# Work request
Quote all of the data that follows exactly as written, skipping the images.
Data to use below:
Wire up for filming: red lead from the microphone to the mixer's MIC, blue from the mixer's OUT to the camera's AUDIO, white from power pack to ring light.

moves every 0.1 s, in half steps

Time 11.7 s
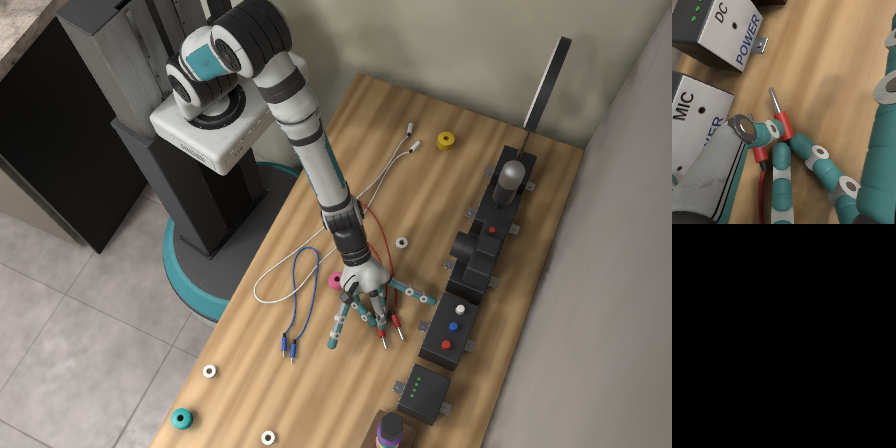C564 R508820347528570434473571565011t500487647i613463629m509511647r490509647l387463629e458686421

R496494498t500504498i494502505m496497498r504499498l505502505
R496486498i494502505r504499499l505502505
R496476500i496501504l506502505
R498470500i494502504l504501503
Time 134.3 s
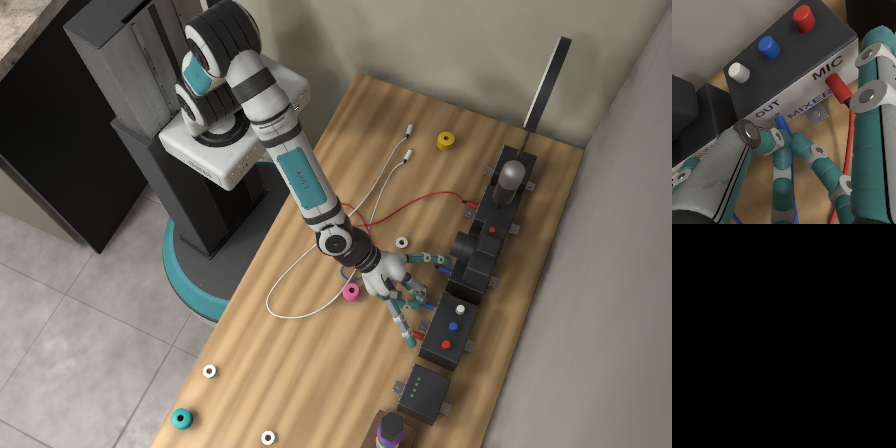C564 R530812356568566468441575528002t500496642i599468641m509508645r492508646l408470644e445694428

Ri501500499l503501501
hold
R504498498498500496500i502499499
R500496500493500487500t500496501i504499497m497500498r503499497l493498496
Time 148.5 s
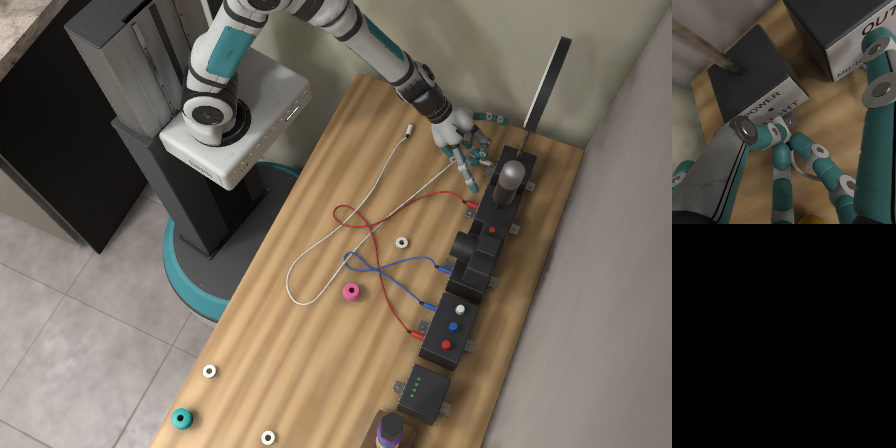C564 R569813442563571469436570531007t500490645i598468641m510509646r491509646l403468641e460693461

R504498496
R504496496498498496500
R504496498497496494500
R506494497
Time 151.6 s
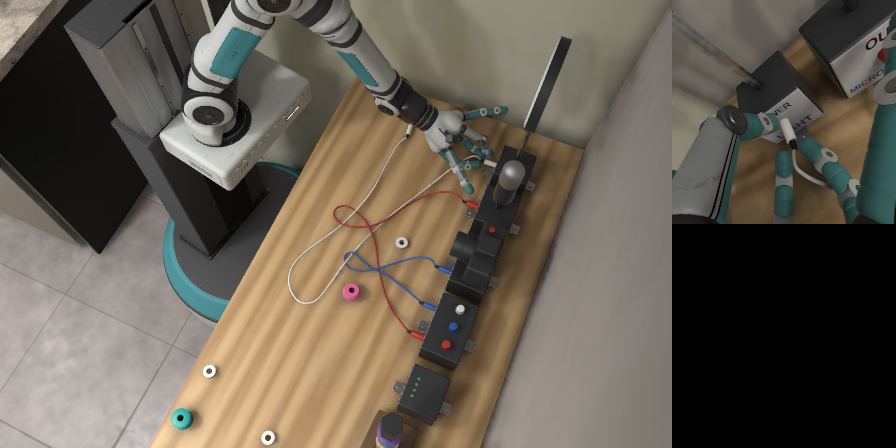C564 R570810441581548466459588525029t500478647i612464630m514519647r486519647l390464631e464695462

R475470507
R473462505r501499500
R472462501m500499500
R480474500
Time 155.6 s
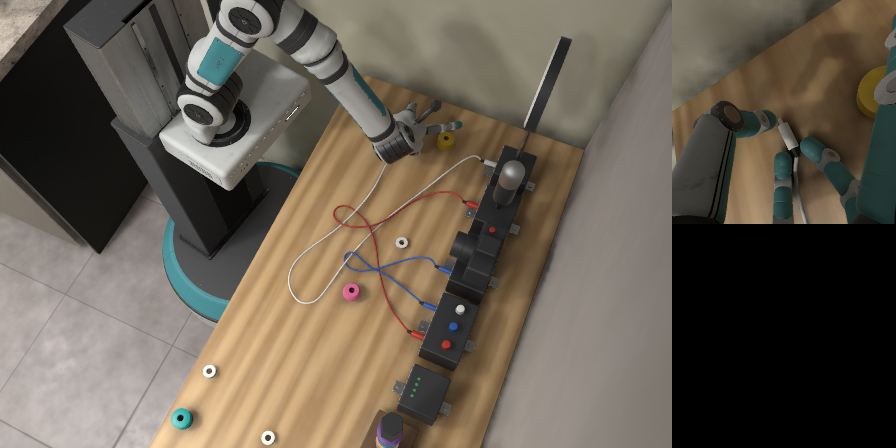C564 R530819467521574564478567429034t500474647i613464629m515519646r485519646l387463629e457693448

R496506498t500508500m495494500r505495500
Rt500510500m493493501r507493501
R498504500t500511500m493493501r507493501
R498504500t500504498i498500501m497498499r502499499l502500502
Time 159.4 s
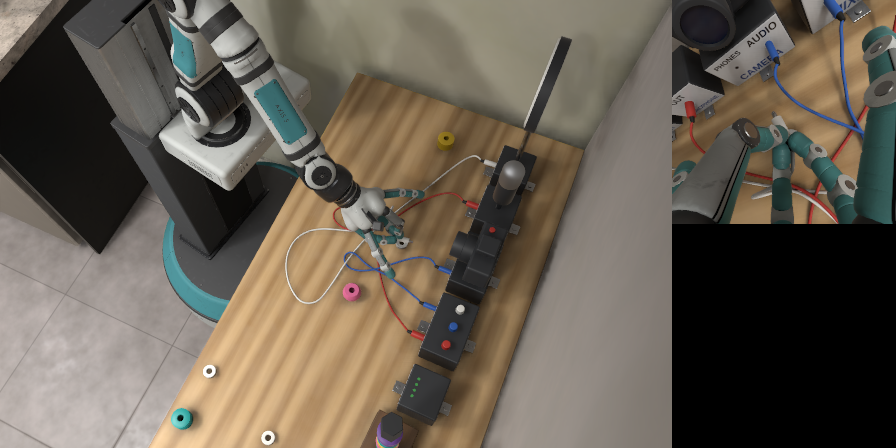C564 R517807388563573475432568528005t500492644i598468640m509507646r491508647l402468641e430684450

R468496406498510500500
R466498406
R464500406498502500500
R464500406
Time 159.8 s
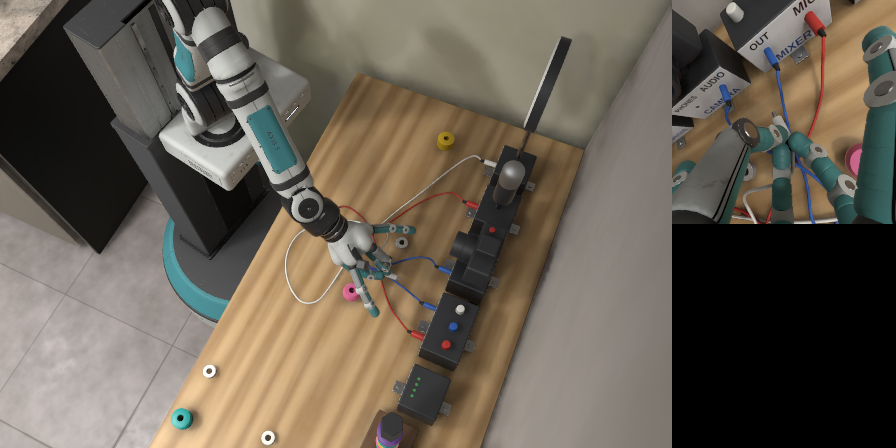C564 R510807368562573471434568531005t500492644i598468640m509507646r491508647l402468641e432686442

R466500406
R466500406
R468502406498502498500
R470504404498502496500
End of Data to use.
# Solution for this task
Wire up for filming: red lead from the microphone to the mixer's MIC, blue from the mixer's OUT to the camera's AUDIO, white from power pack to ring light.

moves every 0.1 s, in half steps

Time 11.7 s
C564 R508820347528570434473571565011t500487647i613463629m509511647r490509647l387463629e458686421

R496494498t500504498i494502505m496497498r504499498l505502505
R496486498i494502505r504499499l505502505
R496476500i496501504l506502505
R498470500i494502504l504501503
Time 134.3 s
C564 R530812356568566468441575528002t500496642i599468641m509508645r492508646l408470644e445694428

Ri501500499l503501501
hold
R504498498498500496500i502499499
R500496500493500487500t500496501i504499497m497500498r503499497l493498496
Time 148.5 s
C564 R569813442563571469436570531007t500490645i598468641m510509646r491509646l403468641e460693461

R504498496
R504496496498498496500
R504496498497496494500
R506494497
Time 151.6 s
C564 R570810441581548466459588525029t500478647i612464630m514519647r486519647l390464631e464695462

R475470507
R473462505r501499500
R472462501m500499500
R480474500
Time 155.6 s
C564 R530819467521574564478567429034t500474647i613464629m515519646r485519646l387463629e457693448

R496506498t500508500m495494500r505495500
Rt500510500m493493501r507493501
R498504500t500511500m493493501r507493501
R498504500t500504498i498500501m497498499r502499499l502500502
Time 159.4 s
C564 R517807388563573475432568528005t500492644i598468640m509507646r491508647l402468641e430684450

R468496406498510500500
R466498406
R464500406498502500500
R464500406
Time 159.8 s
C564 R510807368562573471434568531005t500492644i598468640m509507646r491508647l402468641e432686442

R466500406
R466500406
R468502406498502498500
R470504404498502496500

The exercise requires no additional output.